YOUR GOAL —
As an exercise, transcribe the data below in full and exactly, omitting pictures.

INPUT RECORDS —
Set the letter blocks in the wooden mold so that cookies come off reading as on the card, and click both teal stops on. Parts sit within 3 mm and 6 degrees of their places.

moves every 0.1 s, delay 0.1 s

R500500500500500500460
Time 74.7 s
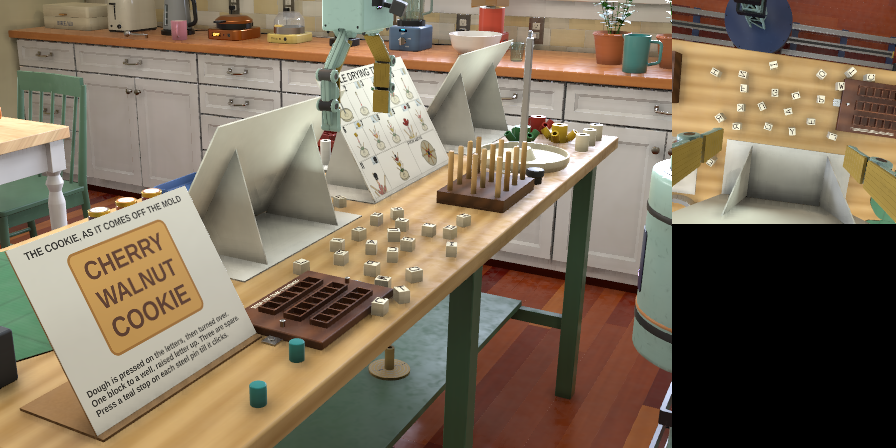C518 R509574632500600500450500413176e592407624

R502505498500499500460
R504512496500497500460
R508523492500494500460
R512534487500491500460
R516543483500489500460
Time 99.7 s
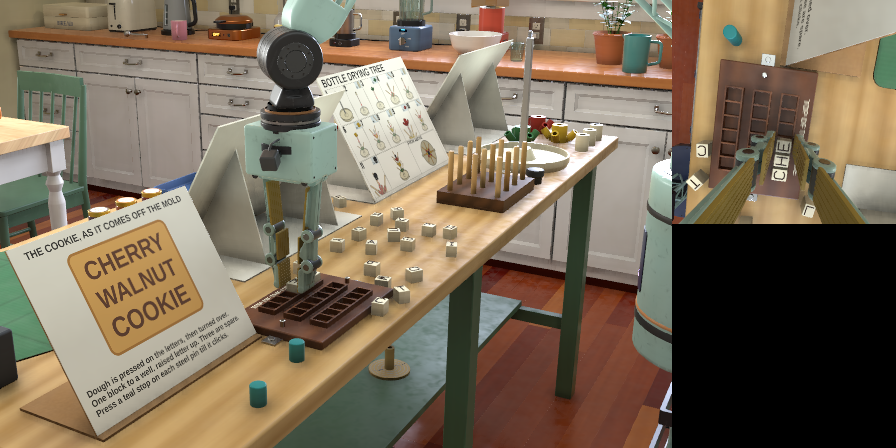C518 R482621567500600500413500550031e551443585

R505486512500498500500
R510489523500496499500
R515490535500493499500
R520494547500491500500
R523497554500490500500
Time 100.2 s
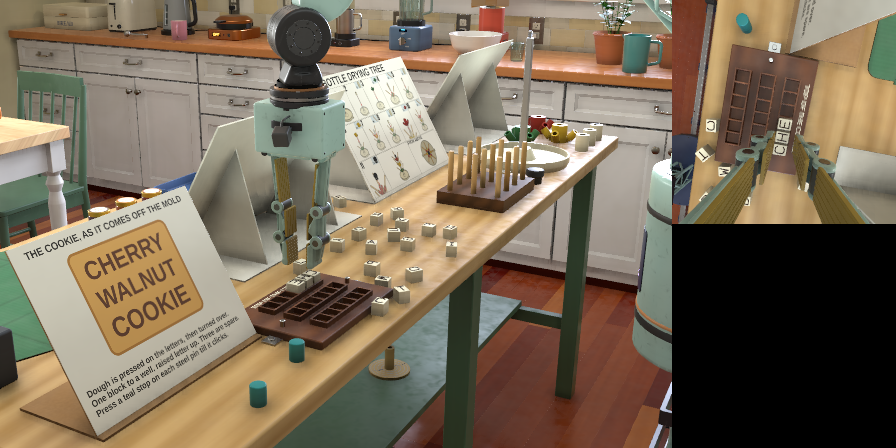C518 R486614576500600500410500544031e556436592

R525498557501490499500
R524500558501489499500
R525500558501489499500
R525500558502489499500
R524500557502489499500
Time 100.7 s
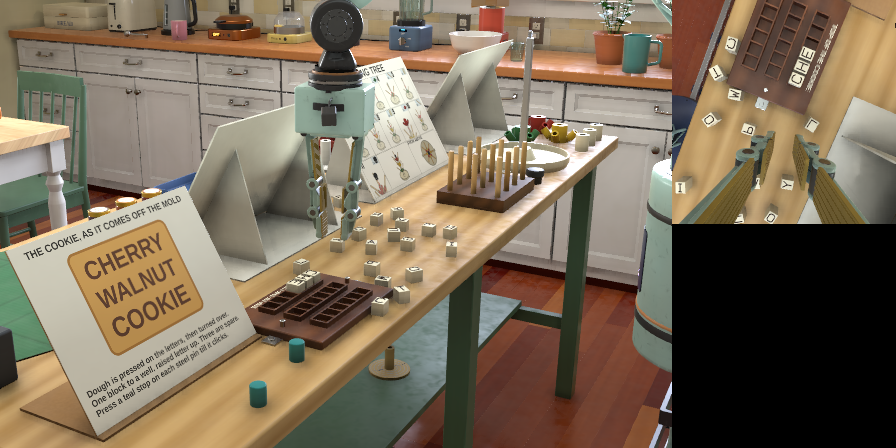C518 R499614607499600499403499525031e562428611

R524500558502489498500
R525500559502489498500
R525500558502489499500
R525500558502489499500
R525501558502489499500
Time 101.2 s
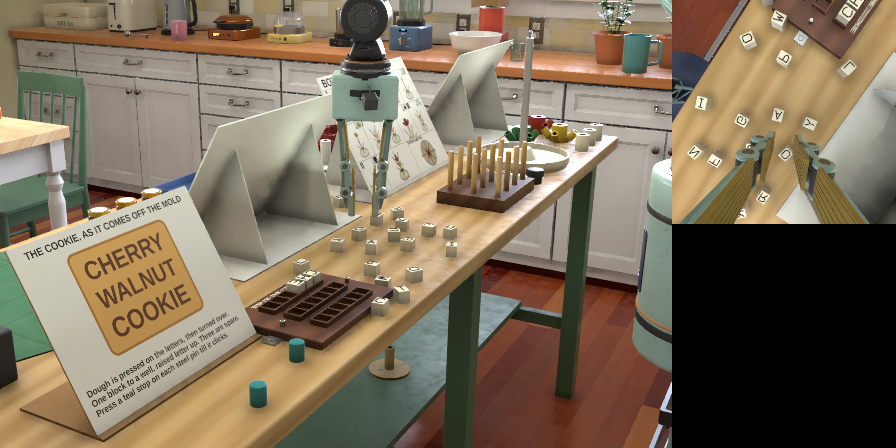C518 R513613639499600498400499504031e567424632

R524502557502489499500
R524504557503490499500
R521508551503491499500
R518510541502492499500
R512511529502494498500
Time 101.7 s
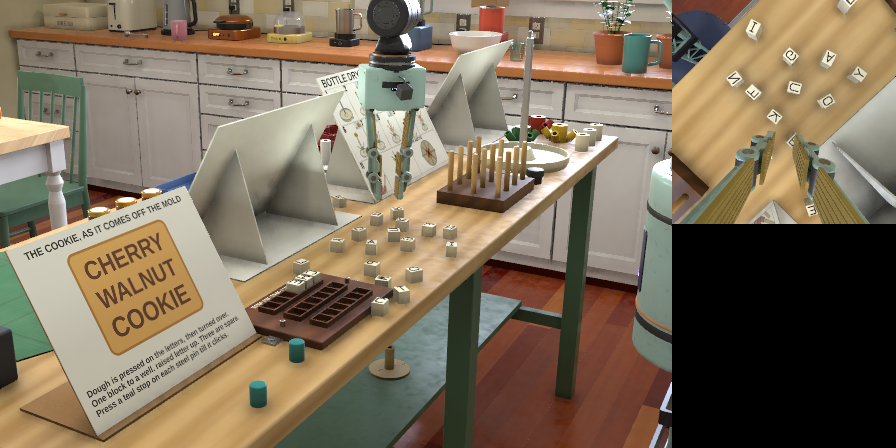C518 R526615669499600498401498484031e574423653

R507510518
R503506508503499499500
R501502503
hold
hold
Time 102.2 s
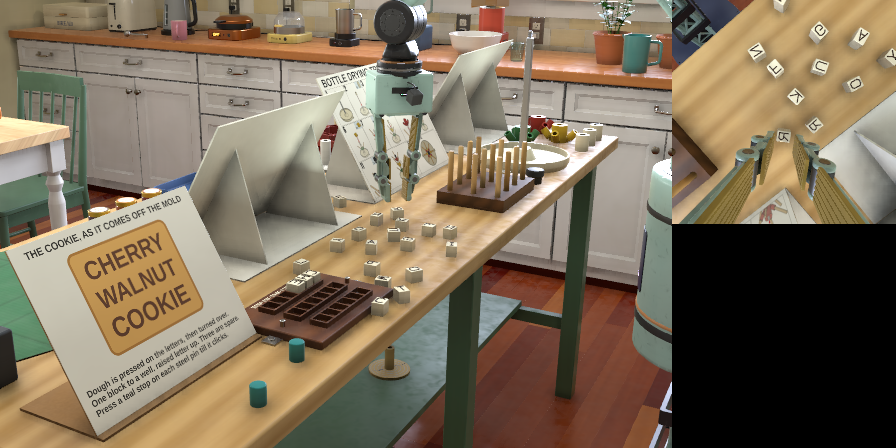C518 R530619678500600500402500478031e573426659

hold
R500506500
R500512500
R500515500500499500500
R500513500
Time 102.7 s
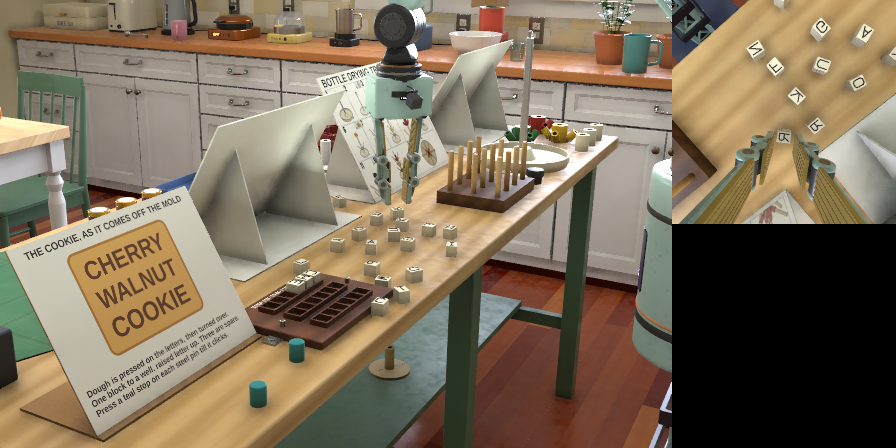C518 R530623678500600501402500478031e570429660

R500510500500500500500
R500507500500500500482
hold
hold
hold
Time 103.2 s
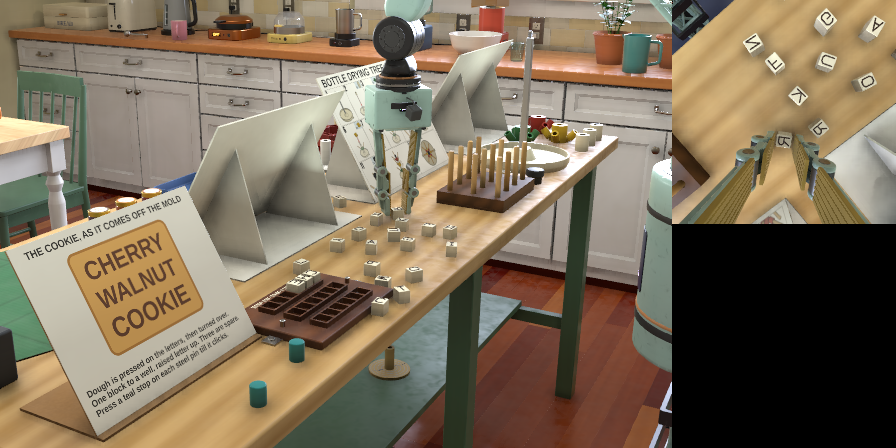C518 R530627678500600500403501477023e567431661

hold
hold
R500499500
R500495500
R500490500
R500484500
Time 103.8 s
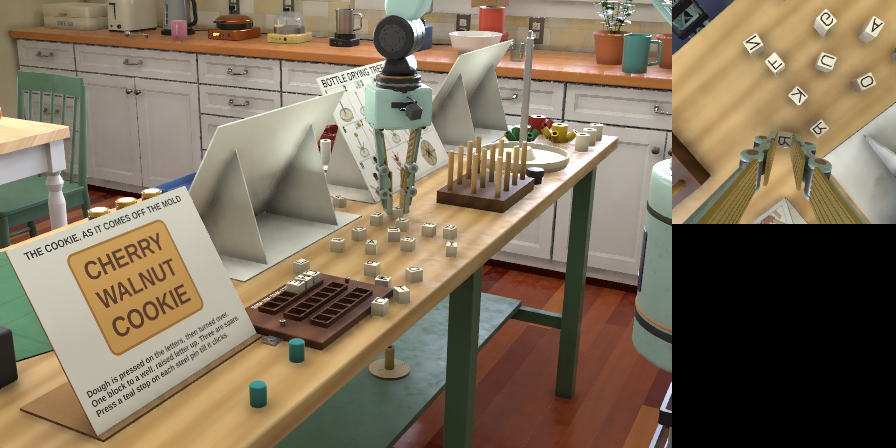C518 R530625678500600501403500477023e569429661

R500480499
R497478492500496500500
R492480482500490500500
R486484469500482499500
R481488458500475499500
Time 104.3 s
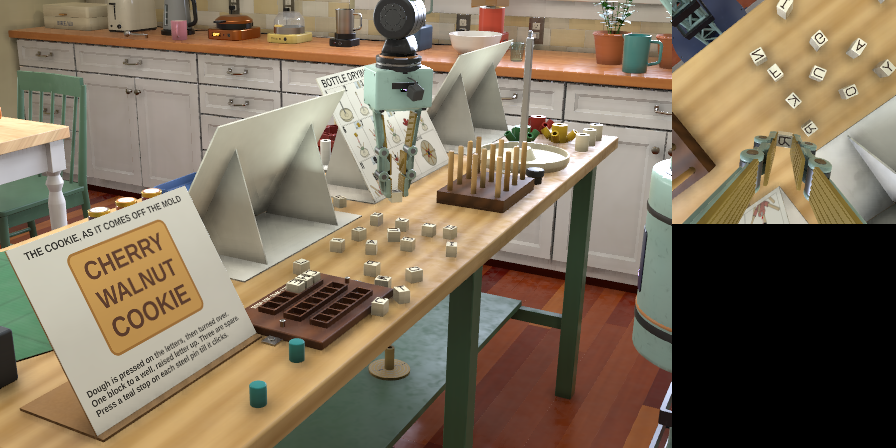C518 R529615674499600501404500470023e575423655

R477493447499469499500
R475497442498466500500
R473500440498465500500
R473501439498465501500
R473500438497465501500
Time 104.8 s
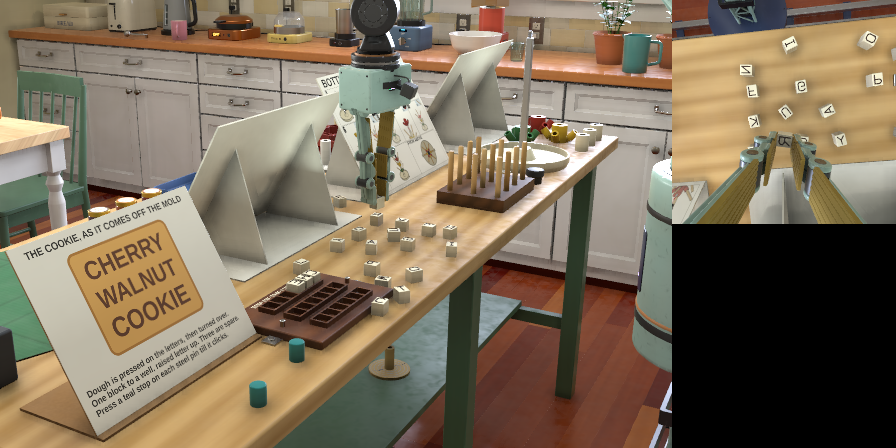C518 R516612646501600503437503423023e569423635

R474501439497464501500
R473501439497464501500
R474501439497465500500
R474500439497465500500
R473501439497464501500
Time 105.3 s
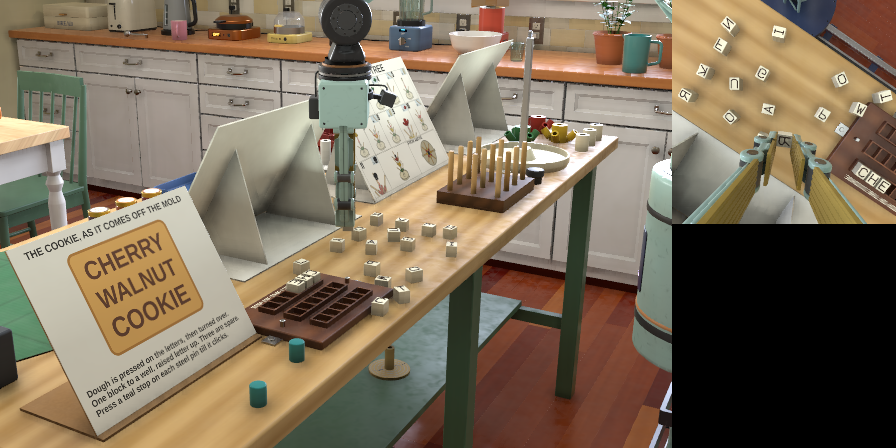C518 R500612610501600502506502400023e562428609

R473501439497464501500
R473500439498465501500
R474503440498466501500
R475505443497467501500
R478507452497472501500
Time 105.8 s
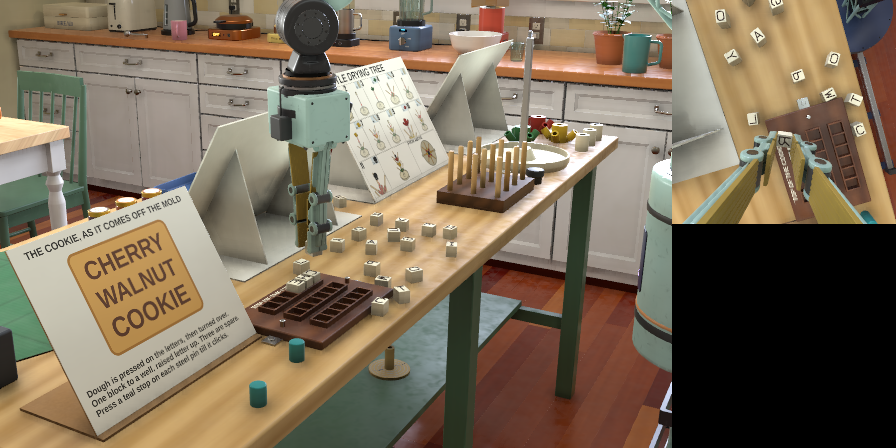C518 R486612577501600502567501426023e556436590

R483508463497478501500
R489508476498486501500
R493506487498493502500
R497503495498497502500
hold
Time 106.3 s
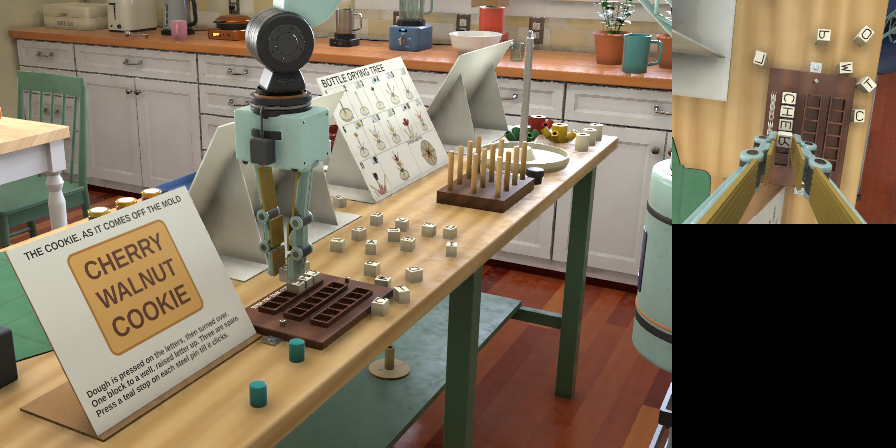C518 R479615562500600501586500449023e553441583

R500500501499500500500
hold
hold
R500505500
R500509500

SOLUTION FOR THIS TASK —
Set the letter blocks in the wooden mold so that cookies come off reading as on the card, and click both teal stops on. Parts sit within 3 mm and 6 degrees of their places.

moves every 0.1 s, delay 0.1 s

R500500500500500500460
Time 74.7 s
C518 R509574632500600500450500413176e592407624

R502505498500499500460
R504512496500497500460
R508523492500494500460
R512534487500491500460
R516543483500489500460
Time 99.7 s
C518 R482621567500600500413500550031e551443585

R505486512500498500500
R510489523500496499500
R515490535500493499500
R520494547500491500500
R523497554500490500500
Time 100.2 s
C518 R486614576500600500410500544031e556436592

R525498557501490499500
R524500558501489499500
R525500558501489499500
R525500558502489499500
R524500557502489499500
Time 100.7 s
C518 R499614607499600499403499525031e562428611

R524500558502489498500
R525500559502489498500
R525500558502489499500
R525500558502489499500
R525501558502489499500
Time 101.2 s
C518 R513613639499600498400499504031e567424632

R524502557502489499500
R524504557503490499500
R521508551503491499500
R518510541502492499500
R512511529502494498500
Time 101.7 s
C518 R526615669499600498401498484031e574423653

R507510518
R503506508503499499500
R501502503
hold
hold
Time 102.2 s
C518 R530619678500600500402500478031e573426659

hold
R500506500
R500512500
R500515500500499500500
R500513500
Time 102.7 s
C518 R530623678500600501402500478031e570429660

R500510500500500500500
R500507500500500500482
hold
hold
hold
Time 103.2 s
C518 R530627678500600500403501477023e567431661

hold
hold
R500499500
R500495500
R500490500
R500484500
Time 103.8 s
C518 R530625678500600501403500477023e569429661

R500480499
R497478492500496500500
R492480482500490500500
R486484469500482499500
R481488458500475499500
Time 104.3 s
C518 R529615674499600501404500470023e575423655

R477493447499469499500
R475497442498466500500
R473500440498465500500
R473501439498465501500
R473500438497465501500
Time 104.8 s
C518 R516612646501600503437503423023e569423635

R474501439497464501500
R473501439497464501500
R474501439497465500500
R474500439497465500500
R473501439497464501500
Time 105.3 s
C518 R500612610501600502506502400023e562428609

R473501439497464501500
R473500439498465501500
R474503440498466501500
R475505443497467501500
R478507452497472501500
Time 105.8 s
C518 R486612577501600502567501426023e556436590

R483508463497478501500
R489508476498486501500
R493506487498493502500
R497503495498497502500
hold
Time 106.3 s
C518 R479615562500600501586500449023e553441583

R500500501499500500500
hold
hold
R500505500
R500509500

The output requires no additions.